Меня начинало трясти к полудню. Я ощущал сквозь рубаху острый жар солнца на спине, и тогда тень под голубятней, дышавшая в этот час мягкой прохладой, казалась очень сырой — знобило при одной мысли о холоде земли, по которой ходили голуби, лениво подергивая шейками.
Тогда мне нужно было согреться, и, уже весь в морозном ознобе, я садился на деревянную скамейку на горячем солнцепеке, чувствовал вонзающийся в мою голову, шею, плечи колючий июльский зной. Зной не согревал меня, а давил, заманят голову, соединяясь с другим, внутренним жаром. Потом целый мир смещался, изменял обычный цвет, запах, осязаемость — и все представлялось как через стекло: замоскворецкий дворик, могучие липы около забора, низкие красные кирпичи купеческих домиков, залитые каким-то пустынным солнечным светом.
Приступами подташнивало, и я на шатких ногах брел домой, там мама встречала меня на пороге испуганным возгласом: «Горе ты мое!»
В эту адскую жару особенно замерзали руки, синели ноги, я пытался согреть кисти меж коленей, сутулясь, сжимаясь в комок на кровати, стучал зубами, укрытый с головой двумя одеялами, но меня бил озноб, я дрожал, всхлипывал, стонал, иссушаемый до кипения крови, мнилось, чудовищно пылающей печью, в которой был одновременно и ледяной холод.
Время от времени меня перекидывало на постели отвратительное удушье, тут же выташнивало, выворачивало в подставленный мамой тазик, и с набрякшей головой я кашлял, давился, выплевывал желчь, пугающую своей зловещей окраской. После было неприятно горько, горячо во рту, сознание мутилось, кто-то тенью возникал в белой пустыне перед кроватью, говорил о температуре сорок, все реальное, летнее за окном уходило, уплывало за тридевять земель, и мимо прекрасного веснушчатого, как сорочье яйцо, лика девочки проходили в синем заливе яхты под снежными парусами, а я, сильный, небрежный, вел первый швертбот, сидя на корме, держа одной рукой румпель, другой грот-шкот; возле, на банках яхты, продутой солнечным ветром, сидели в садках голуби, и я должен был «подкинуть» их под чужую стаю на глазах знакомой девочки, без которой не мог жить...
Потом возникала погоня во Вселенной — в сверкающей звездной пыли среди фиолетового мрака нечто безобразное, оскаленное, имеющее злобную власть надо мной и той девочкой; эта власть мерзостной силы преследовала меня, окружала, швыряла протуберанцами зазубренных копий, они проносились в миллиметре от головы, обжигая волосы, кожу лба, они ослепляли, и был я беззащитен, жалок, окровавлен, потому что два огненных копья торчали в моих ногах, мотались, тянули пудовыми гирями. И, крича, я падал с огромной высоты в неизвестное узкое ущелье, на дне которого бурлила меж камней горная река; вокруг по зеленым склонам возвышались каменные стены древних замков с зубчатыми башнями, стрельчатыми бойницами, с подвесными мостами через рвы, а оттуда, из замков, густо и грозно блистали рыцарские доспехи, оружие, щиты, забрала — там стояли враждебные войска и злорадно, жестоко ждали (белели их поднятые следящие лица), когда я упаду и разобьюсь вдребезги о гранитные плиты соборной площади или буду нанизан на длинные иголки пик, выставленных железным лесом в небе, откуда падал я в свою смерть.

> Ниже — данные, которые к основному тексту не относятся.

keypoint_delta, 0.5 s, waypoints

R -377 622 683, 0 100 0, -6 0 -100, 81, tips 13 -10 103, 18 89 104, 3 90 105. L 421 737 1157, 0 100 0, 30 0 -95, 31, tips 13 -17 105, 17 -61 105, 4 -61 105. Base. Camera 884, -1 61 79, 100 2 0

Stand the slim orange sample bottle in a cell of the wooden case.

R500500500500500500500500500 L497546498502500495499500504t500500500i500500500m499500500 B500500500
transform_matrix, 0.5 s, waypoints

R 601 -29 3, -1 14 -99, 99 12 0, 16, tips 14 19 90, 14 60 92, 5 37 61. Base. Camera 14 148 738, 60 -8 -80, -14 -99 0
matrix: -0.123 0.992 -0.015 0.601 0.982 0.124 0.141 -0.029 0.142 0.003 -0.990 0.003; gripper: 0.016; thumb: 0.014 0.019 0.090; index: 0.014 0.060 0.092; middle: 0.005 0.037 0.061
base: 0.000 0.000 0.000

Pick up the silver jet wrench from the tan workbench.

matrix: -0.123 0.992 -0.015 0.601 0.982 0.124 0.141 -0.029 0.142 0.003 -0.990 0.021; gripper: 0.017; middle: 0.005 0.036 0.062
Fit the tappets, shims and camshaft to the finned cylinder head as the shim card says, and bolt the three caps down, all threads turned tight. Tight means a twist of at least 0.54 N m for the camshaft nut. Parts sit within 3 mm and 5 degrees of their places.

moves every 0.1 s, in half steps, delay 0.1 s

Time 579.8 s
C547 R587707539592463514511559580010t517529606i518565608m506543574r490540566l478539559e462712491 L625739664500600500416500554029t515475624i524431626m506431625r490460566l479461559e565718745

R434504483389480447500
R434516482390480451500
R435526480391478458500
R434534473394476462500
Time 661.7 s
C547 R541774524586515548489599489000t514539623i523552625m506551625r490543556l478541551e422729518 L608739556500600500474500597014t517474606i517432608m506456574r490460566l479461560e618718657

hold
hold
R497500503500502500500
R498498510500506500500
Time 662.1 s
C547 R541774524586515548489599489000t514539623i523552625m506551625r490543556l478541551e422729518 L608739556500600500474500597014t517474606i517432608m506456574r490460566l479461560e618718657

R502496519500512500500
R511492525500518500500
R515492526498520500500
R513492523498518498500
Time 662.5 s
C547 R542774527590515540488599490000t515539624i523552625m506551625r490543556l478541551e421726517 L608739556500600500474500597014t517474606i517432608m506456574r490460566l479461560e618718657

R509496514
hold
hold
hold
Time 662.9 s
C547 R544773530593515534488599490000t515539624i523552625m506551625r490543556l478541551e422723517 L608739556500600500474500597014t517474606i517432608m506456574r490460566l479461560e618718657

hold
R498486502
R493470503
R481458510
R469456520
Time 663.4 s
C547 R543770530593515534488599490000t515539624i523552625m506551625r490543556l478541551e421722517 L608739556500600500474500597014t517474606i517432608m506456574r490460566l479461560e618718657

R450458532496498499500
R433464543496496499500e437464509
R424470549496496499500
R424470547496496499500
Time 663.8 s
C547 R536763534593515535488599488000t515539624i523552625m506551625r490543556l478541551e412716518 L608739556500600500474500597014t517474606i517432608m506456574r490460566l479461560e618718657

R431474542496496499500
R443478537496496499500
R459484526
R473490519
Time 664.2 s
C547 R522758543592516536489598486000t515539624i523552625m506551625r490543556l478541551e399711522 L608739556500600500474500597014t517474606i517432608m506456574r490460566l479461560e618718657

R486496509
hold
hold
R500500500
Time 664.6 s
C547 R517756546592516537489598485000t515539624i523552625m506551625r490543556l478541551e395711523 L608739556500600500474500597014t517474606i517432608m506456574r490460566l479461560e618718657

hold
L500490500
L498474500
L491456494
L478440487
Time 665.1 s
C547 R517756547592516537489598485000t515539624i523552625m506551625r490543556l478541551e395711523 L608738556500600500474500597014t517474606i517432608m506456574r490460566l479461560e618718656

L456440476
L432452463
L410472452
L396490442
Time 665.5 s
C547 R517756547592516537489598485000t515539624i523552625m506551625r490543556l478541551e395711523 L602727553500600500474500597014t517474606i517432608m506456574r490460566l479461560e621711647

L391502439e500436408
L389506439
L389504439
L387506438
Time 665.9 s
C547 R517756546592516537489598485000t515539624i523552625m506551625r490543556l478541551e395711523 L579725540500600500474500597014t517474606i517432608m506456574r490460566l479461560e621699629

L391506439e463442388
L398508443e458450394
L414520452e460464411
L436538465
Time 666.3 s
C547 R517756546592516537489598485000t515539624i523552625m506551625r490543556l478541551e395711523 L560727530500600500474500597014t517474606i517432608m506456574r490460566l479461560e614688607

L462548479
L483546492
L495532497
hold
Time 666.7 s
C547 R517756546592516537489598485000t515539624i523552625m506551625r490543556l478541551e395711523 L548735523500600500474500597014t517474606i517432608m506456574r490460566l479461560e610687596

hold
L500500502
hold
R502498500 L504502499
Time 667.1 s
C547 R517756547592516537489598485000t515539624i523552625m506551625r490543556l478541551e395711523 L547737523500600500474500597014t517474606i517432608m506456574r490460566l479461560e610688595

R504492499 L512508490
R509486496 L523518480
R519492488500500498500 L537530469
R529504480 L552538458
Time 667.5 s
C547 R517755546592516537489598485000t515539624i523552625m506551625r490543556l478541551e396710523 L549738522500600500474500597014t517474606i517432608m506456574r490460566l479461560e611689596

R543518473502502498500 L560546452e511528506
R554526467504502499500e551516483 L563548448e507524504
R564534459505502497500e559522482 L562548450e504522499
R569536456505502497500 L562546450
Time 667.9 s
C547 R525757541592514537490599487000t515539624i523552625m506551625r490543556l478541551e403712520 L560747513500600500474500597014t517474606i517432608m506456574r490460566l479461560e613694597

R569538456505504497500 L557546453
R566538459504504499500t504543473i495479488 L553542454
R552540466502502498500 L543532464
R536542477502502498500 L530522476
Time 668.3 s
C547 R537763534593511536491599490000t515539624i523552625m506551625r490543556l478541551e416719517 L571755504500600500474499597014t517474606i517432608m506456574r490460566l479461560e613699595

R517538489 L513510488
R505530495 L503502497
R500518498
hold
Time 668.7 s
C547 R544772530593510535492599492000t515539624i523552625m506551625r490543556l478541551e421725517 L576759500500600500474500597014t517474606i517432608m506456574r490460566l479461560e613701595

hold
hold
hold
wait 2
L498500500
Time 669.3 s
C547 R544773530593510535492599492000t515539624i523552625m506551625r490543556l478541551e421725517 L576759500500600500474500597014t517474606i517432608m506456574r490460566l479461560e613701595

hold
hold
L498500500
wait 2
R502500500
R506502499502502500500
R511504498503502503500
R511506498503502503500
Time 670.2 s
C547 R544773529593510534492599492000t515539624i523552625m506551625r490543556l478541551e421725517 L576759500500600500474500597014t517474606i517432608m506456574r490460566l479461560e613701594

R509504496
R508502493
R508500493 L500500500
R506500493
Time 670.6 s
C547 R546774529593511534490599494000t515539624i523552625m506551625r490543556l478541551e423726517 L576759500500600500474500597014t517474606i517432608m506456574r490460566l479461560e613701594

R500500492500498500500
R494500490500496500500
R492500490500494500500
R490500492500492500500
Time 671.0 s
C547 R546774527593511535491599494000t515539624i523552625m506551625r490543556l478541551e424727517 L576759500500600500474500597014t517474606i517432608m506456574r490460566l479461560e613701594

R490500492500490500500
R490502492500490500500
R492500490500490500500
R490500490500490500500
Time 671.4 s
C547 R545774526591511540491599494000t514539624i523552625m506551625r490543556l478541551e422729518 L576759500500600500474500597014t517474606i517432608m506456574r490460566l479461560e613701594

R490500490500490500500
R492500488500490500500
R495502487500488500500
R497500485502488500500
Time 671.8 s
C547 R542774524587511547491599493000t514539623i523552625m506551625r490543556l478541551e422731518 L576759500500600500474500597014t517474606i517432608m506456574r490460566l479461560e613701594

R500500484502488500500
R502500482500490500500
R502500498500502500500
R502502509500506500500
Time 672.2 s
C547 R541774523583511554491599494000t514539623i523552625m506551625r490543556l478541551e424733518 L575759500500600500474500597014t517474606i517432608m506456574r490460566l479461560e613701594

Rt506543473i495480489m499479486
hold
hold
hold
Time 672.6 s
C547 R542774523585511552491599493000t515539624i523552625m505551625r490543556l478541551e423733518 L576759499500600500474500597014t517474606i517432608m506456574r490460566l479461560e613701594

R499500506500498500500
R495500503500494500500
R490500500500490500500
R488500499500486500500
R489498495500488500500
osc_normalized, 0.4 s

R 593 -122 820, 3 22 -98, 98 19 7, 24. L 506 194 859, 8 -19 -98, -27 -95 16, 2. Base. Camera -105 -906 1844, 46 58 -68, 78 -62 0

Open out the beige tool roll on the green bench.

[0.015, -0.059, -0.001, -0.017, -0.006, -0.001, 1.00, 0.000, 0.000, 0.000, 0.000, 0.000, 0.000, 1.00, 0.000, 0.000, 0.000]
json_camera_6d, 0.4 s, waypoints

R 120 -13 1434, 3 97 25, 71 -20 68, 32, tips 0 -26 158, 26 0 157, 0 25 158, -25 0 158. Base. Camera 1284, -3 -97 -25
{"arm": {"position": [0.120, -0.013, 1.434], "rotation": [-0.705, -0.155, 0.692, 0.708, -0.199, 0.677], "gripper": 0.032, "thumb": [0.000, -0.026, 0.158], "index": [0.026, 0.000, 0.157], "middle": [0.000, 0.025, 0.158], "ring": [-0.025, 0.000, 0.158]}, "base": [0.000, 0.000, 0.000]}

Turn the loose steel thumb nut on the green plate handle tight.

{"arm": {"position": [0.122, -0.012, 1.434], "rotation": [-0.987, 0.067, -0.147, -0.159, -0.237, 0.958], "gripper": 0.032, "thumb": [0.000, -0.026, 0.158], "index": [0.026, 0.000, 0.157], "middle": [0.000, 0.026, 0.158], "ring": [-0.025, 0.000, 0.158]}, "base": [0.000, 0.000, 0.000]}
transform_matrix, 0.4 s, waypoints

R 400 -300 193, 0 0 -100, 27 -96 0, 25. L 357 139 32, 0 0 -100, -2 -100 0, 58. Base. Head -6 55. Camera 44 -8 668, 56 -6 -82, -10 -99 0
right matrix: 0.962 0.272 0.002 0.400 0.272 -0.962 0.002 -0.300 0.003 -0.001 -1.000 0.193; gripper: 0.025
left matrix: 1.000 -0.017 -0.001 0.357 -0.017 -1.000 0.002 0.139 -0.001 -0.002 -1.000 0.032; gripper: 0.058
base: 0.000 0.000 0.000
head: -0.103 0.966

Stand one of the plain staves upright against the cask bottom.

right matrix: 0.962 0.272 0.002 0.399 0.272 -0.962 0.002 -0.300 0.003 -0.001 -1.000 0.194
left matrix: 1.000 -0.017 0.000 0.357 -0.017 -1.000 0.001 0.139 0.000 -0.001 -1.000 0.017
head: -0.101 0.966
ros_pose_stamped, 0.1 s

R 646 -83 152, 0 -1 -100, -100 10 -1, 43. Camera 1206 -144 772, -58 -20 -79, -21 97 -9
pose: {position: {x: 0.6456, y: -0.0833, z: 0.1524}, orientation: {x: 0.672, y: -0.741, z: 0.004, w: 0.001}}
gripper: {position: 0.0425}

Я знал, что спасение мое — зацепиться за золотой крест, за купол собора, во что бы то ни стало задержать падение тела, выдернуть копья из пробитых ног, освободиться от этой боли и тяжести, жгущей огнем... («Кто же я был? Когда? Святой Себастьян?»)
Я схватился руками за металлическую перекладину креста, но зацепиться не смог — и, падая в бессилии, с треском выворачивая крест из кровли собора, покатился с высоты вниз, скользя пятками по скату крутого купола, в крутящуюся пропасть начавшегося пожара, из лохматого неистовства которого торчали на высоких кольях отрубленные пустоглазые человеческие головы, кричащие ртами.
Но в этом ужасе огня, диком буйстве мучений и крови кто-то любил меня, и я любил кого-то с тоскливым отчаянием безнадежности. Она же то сидела, независимая, на перилах крыльца, болтая ногами в белых сандалиях, то стояла у забора под кустом акации и разгрызала стручок, глядя исподлобья неподступными глазами, а я везде искал ее, я хотел, чтобы она пожалела меня, познала мои страдания в борьбе с коварными врагами и, скорбная, пришла бы туда, где должна была увидеть меня в последний раз, проститься, поцеловать, заплакать от любви и жалости.